This question is essentially about the suitability of Microsoft's Speech API (SAPI) for server workloads and whether it can be used reliably inside of w3wp for speech synthesis. We have an asynchronous controller that uses uses the native System.Speech
assembly in .NET 4 (not the Microsoft.Speech
one that ships as part of Microsoft Speech Platform - Runtime Version 11) and lame.exe to generate mp3s as follows:
[CacheFilter]
public void ListenAsync(string url)
{
string fileName = string.Format(@"C:\test\{0}.wav", Guid.NewGuid());
try
{
var t = new System.Threading.Thread(() =>
{
using (SpeechSynthesizer ss = new SpeechSynthesizer())
{
ss.SetOutputToWaveFile(fileName, new SpeechAudioFormatInfo(22050, AudioBitsPerSample.Eight, AudioChannel.Mono));
ss.Speak("Here is a test sentence...");
ss.SetOutputToNull();
ss.Dispose();
}
var process = new Process() { EnableRaisingEvents = true };
process.StartInfo.FileName = Path.Combine(AppDomain.CurrentDomain.BaseDirectory, @"bin\lame.exe");
process.StartInfo.Arguments = string.Format("-V2 {0} {1}", fileName, fileName.Replace(".wav", ".mp3"));
process.StartInfo.UseShellExecute = false;
process.StartInfo.RedirectStandardOutput = false;
process.StartInfo.RedirectStandardError = false;
process.Exited += (sender, e) =>
{
System.IO.File.Delete(fileName);
AsyncManager.OutstandingOperations.Decrement();
};
AsyncManager.OutstandingOperations.Increment();
process.Start();
});
t.Start();
t.Join();
}
catch { }
AsyncManager.Parameters["fileName"] = fileName;
}
public FileResult ListenCompleted(string fileName)
{
return base.File(fileName.Replace(".wav", ".mp3"), "audio/mp3");
}
The question is why does SpeechSynthesizer
need to run on a separate thread like that in order to return (this is reported elsewhere on SO here and here) and whether implementing a STAThreadRouteHandler for this request is more-efficient/scalable than the approach above?

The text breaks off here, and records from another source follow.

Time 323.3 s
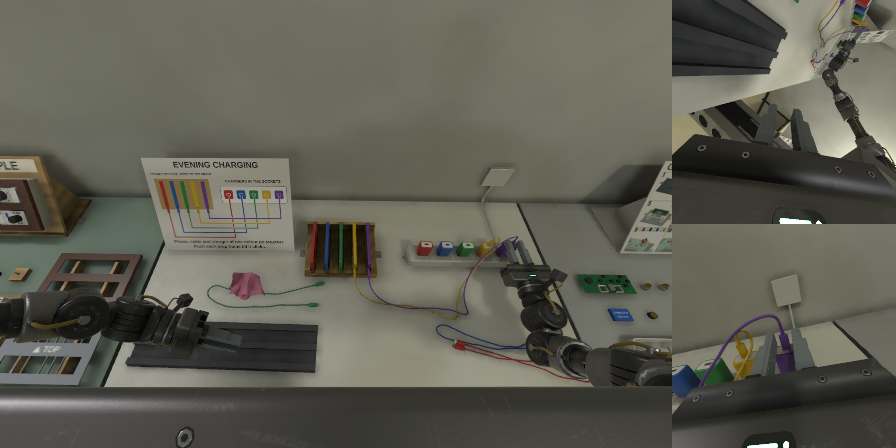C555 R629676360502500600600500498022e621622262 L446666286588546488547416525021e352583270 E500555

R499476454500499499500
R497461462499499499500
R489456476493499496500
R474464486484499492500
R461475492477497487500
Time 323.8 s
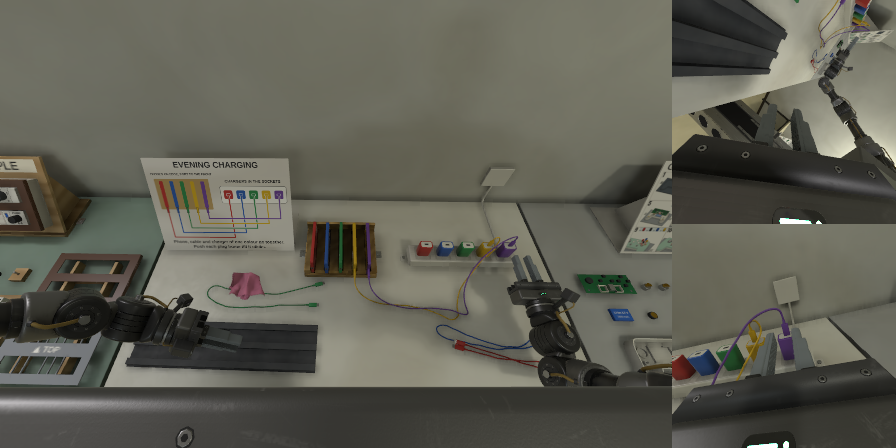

Second, what are the options for running SpeakAsync
in an ASP.NET (MVC or WebForms) context? None of the options I've tried seem to work (see update below).

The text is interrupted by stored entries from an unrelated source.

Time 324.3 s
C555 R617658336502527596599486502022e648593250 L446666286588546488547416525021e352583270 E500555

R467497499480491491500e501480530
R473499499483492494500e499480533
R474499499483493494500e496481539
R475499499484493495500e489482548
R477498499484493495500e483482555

Any other suggestions for how to improve this pattern (i.e. two dependencies that must execute serially to each other but each has async support) are welcome. I don't feel this scheme is sustainable under load, especially considering the known memory leaks in SpeechSynthesizer
. Considering running this service on a different stack all together.
Update:
Neither of the Speak
or SpeakAsnc
options appear to work under the STAThreadRouteHandler
. The former produces:
System.InvalidOperationException: Asynchronous operations are not allowed in this context. Page starting an asynchronous operation has to have the Async attribute set to true and an asynchronous operation can only be started on a page prior to PreRenderComplete event. at System.Web.LegacyAspNetSynchronizationContext.OperationStarted() at System.ComponentModel.AsyncOperationManager.CreateOperation(Object userSuppliedState) at System.Speech.Internal.Synthesis.VoiceSynthesis..ctor(WeakReference speechSynthesizer) at System.Speech.Synthesis.SpeechSynthesizer.get_VoiceSynthesizer() at System.Speech.Synthesis.SpeechSynthesizer.SetOutputToWaveFile(String path, SpeechAudioFormatInfo formatInfo)
The latter results in:
System.InvalidOperationException: The asynchronous action method 'Listen' cannot be executed synchronously. at System.Web.Mvc.Async.AsyncActionDescriptor.Execute(ControllerContext controllerContext, IDictionary`2 parameters)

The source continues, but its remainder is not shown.